Unlock advanced data testing capabilities with this Dataform package, offering a comprehensive and common suite of assertions designed for testing various facets of your warehouse data, including data freshness, unique keys, row conditions, data completeness and referential integrity.
Your contributions are highly encouraged – whether you have an innovative assertion idea or wish to enhance the existing ones, feel free to open an issue or submit a pull request to enrich the Dataform community.
Data testing is a crucial part of the data engineering process, ensuring that the data is accurate, reliable, and consistent. Dataform provides a powerful framework for data testing, allowing you to write SQL-based assertions to validate your data. However, writing these assertions can be time-consuming and error-prone, especially when you need to test the same conditions across multiple tables.
This package aims to provide a common suite of assertions that can be easily reused across multiple projects, saving you time and effort.
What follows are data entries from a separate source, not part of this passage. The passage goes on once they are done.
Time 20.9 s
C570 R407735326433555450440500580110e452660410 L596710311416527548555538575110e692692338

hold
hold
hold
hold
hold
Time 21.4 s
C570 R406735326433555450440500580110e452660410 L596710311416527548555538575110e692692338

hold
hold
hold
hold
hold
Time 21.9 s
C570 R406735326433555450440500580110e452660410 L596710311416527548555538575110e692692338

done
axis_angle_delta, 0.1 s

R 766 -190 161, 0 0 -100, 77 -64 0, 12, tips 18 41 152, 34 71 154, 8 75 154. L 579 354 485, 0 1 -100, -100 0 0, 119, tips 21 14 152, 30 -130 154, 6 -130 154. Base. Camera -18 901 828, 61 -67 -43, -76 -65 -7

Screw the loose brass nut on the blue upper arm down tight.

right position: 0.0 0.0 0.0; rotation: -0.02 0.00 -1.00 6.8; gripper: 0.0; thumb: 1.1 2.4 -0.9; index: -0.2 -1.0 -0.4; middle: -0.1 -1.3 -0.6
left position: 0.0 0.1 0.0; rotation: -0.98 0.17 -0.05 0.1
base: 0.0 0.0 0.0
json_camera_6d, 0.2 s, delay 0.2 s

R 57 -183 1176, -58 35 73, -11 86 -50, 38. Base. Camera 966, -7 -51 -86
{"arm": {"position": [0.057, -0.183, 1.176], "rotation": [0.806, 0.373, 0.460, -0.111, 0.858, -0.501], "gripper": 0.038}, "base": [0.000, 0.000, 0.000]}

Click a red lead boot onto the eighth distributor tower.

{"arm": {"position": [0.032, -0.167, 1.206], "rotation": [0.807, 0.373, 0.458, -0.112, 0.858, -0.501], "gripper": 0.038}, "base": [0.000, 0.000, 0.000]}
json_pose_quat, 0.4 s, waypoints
It includes a variety of assertions to test different facets of your data.
Follow the instructions in the Dataform documentation to install this package. Here is a quick summary:
- In the
package.json
file dependencies, add the following line:
"dataform-assertions": "https://github.com/devoteamgcloud/dataform-assertions/archive/refs/tags/[RELEASE_VERSION].tar.gz"
- Click on
Install packages
in the Dataform web UI or use thedataform install
CLI command in the terminal. - You are ready to go!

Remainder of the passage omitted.